In vitro, when breast tumour cell lines with endothelins are stimulated, the phenotype becomes invasive. Invasion through an artificial membrane can be stimulated, particularly when co-cultured in the presence of macrophages. The association between endothelins, poor prognosis and invasion suggests the endothelin axis is an interesting therapeutic target for the treatment of invasive breast cancer.

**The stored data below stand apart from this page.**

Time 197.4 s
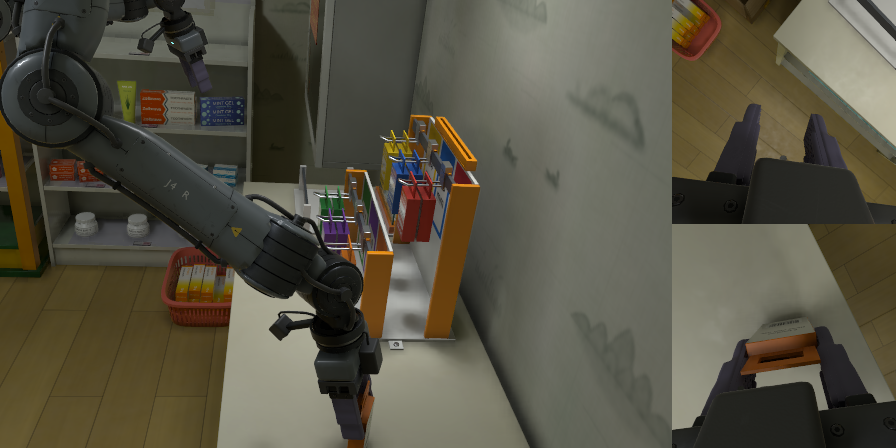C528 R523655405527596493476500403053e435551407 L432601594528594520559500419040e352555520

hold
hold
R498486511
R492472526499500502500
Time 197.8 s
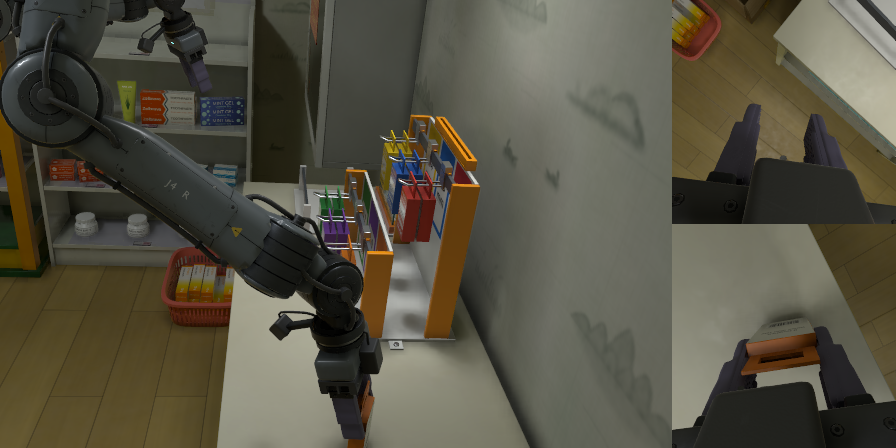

The breast tumour microenvironment is particularly hypoxic which allows it to modulate the expression of numerous 'pro-tumour' genes including endothelins. This hypoxic environment can be replicated in vitro, resulting in increased expression of ET-2 by breast tumour cells. This increased ET-2 expression provides the tumour with autocrine protection from hypoxia-associated apoptosis allowing growth of the tumour. Further research using mice with breast tumours in hypoxic conditions showed that the addition of ET-2 increased the survival of tumour cells suggesting the upregulation of ET-2 in hypoxic tumours may explain the increased invasive potential and worse prognosis than their well oxygenated counterparts.